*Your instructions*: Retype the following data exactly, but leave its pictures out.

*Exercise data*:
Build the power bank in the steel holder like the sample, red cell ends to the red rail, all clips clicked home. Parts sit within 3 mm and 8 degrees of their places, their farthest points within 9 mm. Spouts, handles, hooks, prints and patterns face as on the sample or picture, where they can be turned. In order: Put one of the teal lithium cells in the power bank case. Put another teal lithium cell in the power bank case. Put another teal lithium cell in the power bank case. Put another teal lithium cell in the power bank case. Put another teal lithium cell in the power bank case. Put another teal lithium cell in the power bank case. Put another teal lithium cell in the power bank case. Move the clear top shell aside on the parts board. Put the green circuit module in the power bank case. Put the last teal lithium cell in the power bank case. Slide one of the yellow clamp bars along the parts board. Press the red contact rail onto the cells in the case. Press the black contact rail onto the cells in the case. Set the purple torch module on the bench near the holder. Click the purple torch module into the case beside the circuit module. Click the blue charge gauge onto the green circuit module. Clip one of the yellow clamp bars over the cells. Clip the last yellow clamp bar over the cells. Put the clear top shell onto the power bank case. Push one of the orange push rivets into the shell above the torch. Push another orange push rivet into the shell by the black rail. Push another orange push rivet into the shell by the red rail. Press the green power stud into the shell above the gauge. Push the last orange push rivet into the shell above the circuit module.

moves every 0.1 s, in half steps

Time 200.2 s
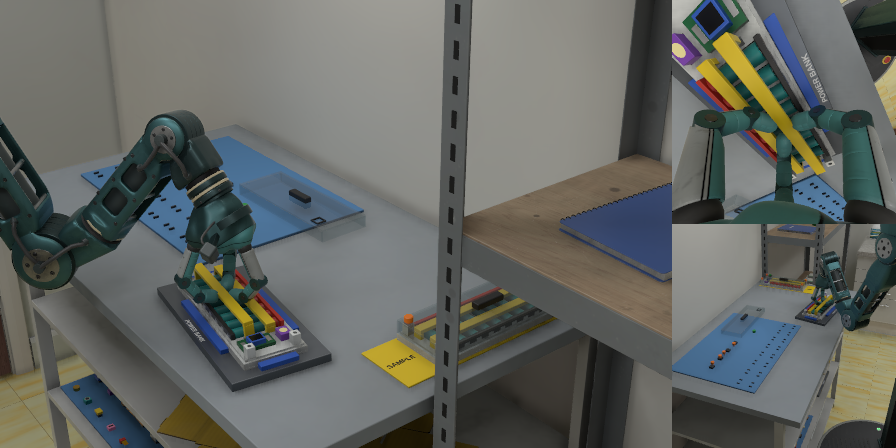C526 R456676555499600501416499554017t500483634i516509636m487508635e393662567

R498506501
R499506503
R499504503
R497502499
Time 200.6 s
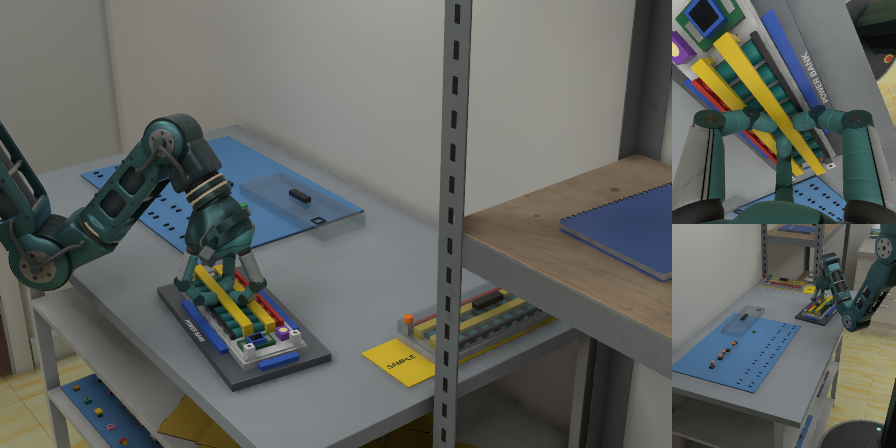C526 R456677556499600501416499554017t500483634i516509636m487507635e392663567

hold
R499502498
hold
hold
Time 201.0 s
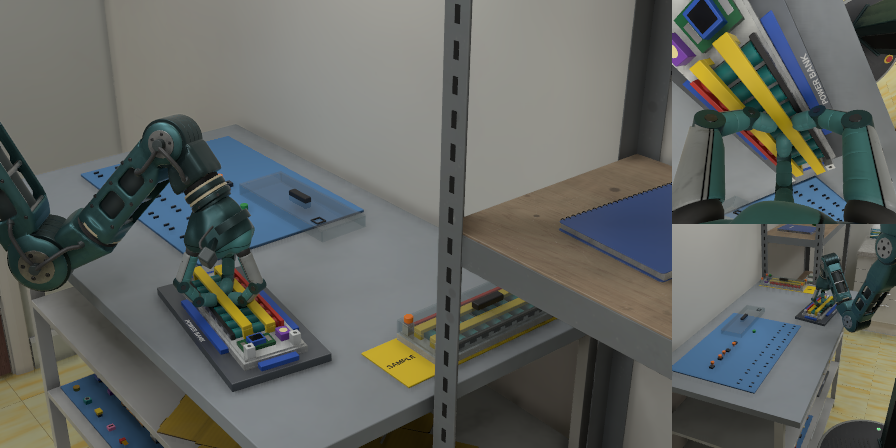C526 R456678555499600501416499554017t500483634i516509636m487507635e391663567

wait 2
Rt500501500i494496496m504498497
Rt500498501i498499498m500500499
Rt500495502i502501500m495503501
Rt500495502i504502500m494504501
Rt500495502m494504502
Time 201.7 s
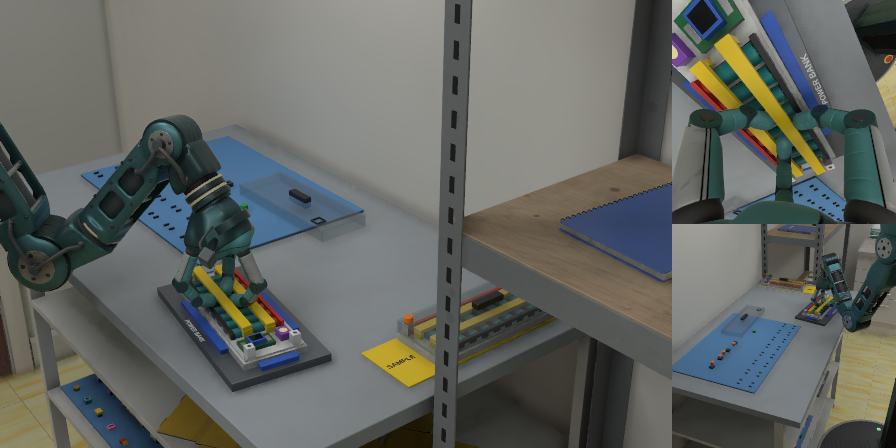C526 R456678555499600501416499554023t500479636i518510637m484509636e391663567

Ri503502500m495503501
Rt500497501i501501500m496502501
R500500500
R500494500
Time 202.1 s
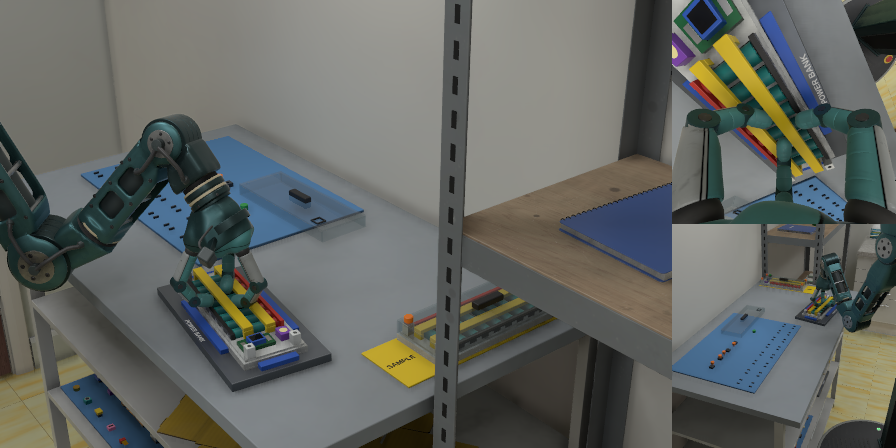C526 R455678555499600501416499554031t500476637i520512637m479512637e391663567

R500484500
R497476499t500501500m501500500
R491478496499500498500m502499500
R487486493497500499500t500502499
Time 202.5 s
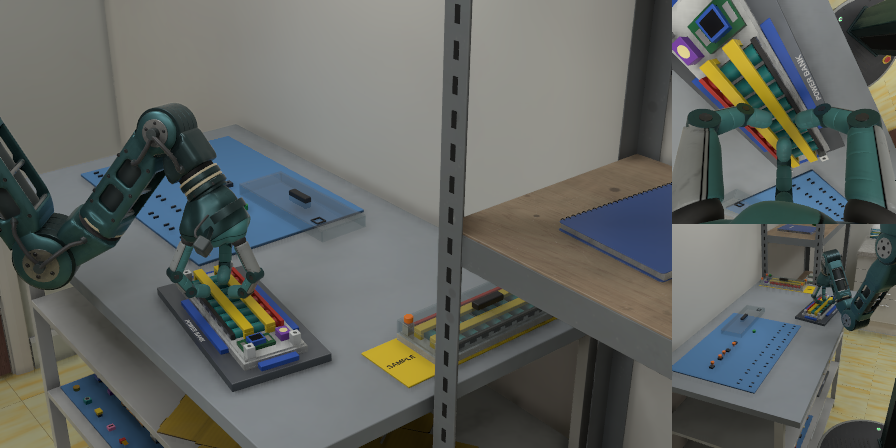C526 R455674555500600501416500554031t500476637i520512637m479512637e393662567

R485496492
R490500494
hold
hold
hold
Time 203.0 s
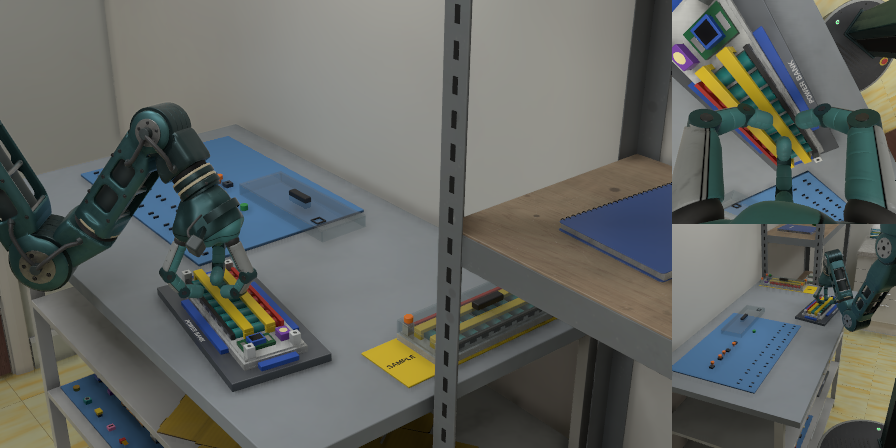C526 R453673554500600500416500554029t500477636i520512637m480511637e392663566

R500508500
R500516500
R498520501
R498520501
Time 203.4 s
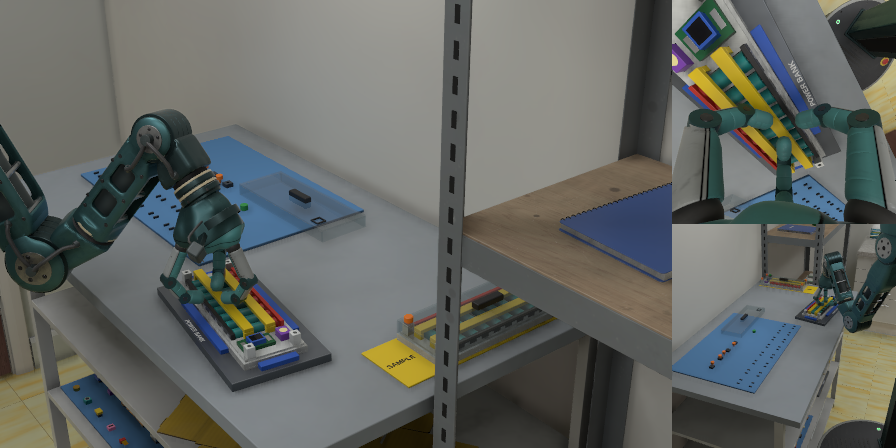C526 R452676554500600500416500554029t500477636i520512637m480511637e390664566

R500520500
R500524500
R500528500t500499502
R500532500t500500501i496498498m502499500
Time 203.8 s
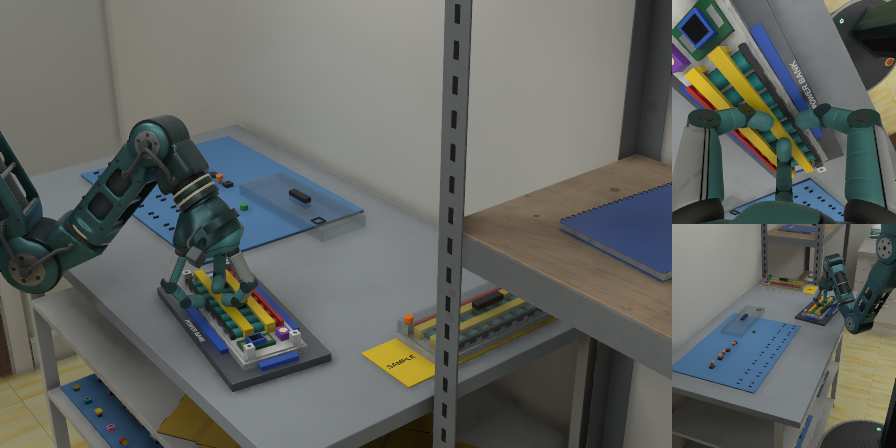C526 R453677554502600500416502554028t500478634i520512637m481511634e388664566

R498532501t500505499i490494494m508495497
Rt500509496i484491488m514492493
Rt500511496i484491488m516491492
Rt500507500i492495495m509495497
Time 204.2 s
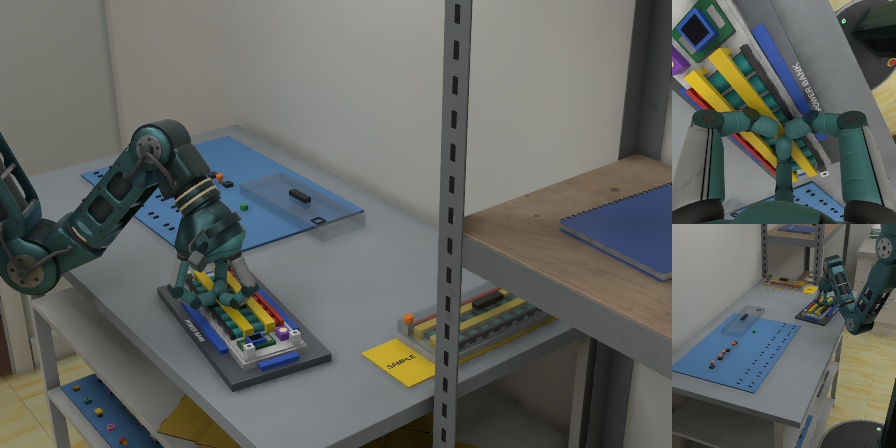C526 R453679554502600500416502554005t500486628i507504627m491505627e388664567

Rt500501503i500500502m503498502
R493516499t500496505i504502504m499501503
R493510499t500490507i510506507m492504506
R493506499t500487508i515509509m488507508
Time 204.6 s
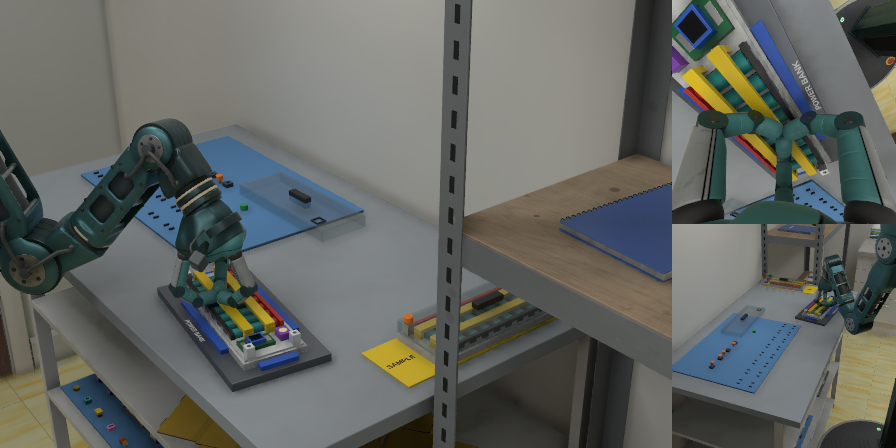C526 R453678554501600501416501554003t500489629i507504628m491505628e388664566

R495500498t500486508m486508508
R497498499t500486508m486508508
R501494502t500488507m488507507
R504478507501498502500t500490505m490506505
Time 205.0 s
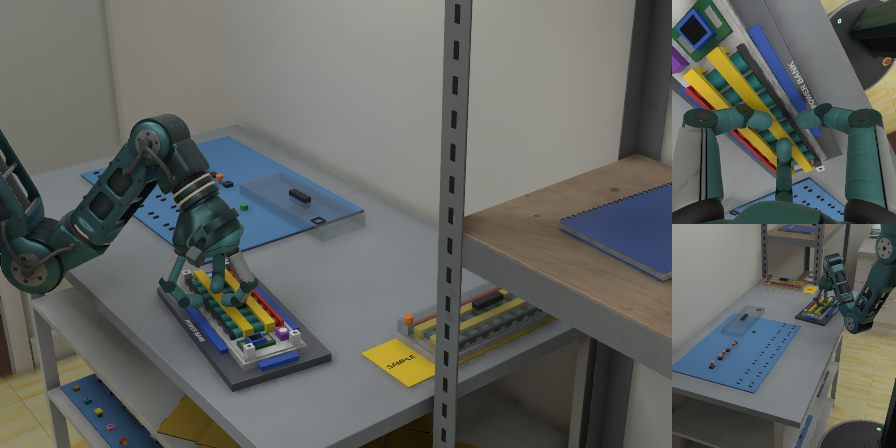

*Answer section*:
Build the power bank in the steel holder like the sample, red cell ends to the red rail, all clips clicked home. Parts sit within 3 mm and 8 degrees of their places, their farthest points within 9 mm. Spouts, handles, hooks, prints and patterns face as on the sample or picture, where they can be turned. In order: Put one of the teal lithium cells in the power bank case. Put another teal lithium cell in the power bank case. Put another teal lithium cell in the power bank case. Put another teal lithium cell in the power bank case. Put another teal lithium cell in the power bank case. Put another teal lithium cell in the power bank case. Put another teal lithium cell in the power bank case. Move the clear top shell aside on the parts board. Put the green circuit module in the power bank case. Put the last teal lithium cell in the power bank case. Slide one of the yellow clamp bars along the parts board. Press the red contact rail onto the cells in the case. Press the black contact rail onto the cells in the case. Set the purple torch module on the bench near the holder. Click the purple torch module into the case beside the circuit module. Click the blue charge gauge onto the green circuit module. Clip one of the yellow clamp bars over the cells. Clip the last yellow clamp bar over the cells. Put the clear top shell onto the power bank case. Push one of the orange push rivets into the shell above the torch. Push another orange push rivet into the shell by the black rail. Push another orange push rivet into the shell by the red rail. Press the green power stud into the shell above the gauge. Push the last orange push rivet into the shell above the circuit module.

moves every 0.1 s, in half steps

Time 200.2 s
C526 R456676555499600501416499554017t500483634i516509636m487508635e393662567

R498506501
R499506503
R499504503
R497502499
Time 200.6 s
C526 R456677556499600501416499554017t500483634i516509636m487507635e392663567

hold
R499502498
hold
hold
Time 201.0 s
C526 R456678555499600501416499554017t500483634i516509636m487507635e391663567

wait 2
Rt500501500i494496496m504498497
Rt500498501i498499498m500500499
Rt500495502i502501500m495503501
Rt500495502i504502500m494504501
Rt500495502m494504502
Time 201.7 s
C526 R456678555499600501416499554023t500479636i518510637m484509636e391663567

Ri503502500m495503501
Rt500497501i501501500m496502501
R500500500
R500494500
Time 202.1 s
C526 R455678555499600501416499554031t500476637i520512637m479512637e391663567

R500484500
R497476499t500501500m501500500
R491478496499500498500m502499500
R487486493497500499500t500502499
Time 202.5 s
C526 R455674555500600501416500554031t500476637i520512637m479512637e393662567

R485496492
R490500494
hold
hold
hold
Time 203.0 s
C526 R453673554500600500416500554029t500477636i520512637m480511637e392663566

R500508500
R500516500
R498520501
R498520501
Time 203.4 s
C526 R452676554500600500416500554029t500477636i520512637m480511637e390664566

R500520500
R500524500
R500528500t500499502
R500532500t500500501i496498498m502499500
Time 203.8 s
C526 R453677554502600500416502554028t500478634i520512637m481511634e388664566

R498532501t500505499i490494494m508495497
Rt500509496i484491488m514492493
Rt500511496i484491488m516491492
Rt500507500i492495495m509495497
Time 204.2 s
C526 R453679554502600500416502554005t500486628i507504627m491505627e388664567

Rt500501503i500500502m503498502
R493516499t500496505i504502504m499501503
R493510499t500490507i510506507m492504506
R493506499t500487508i515509509m488507508
Time 204.6 s
C526 R453678554501600501416501554003t500489629i507504628m491505628e388664566

R495500498t500486508m486508508
R497498499t500486508m486508508
R501494502t500488507m488507507
R504478507501498502500t500490505m490506505
Time 205.0 s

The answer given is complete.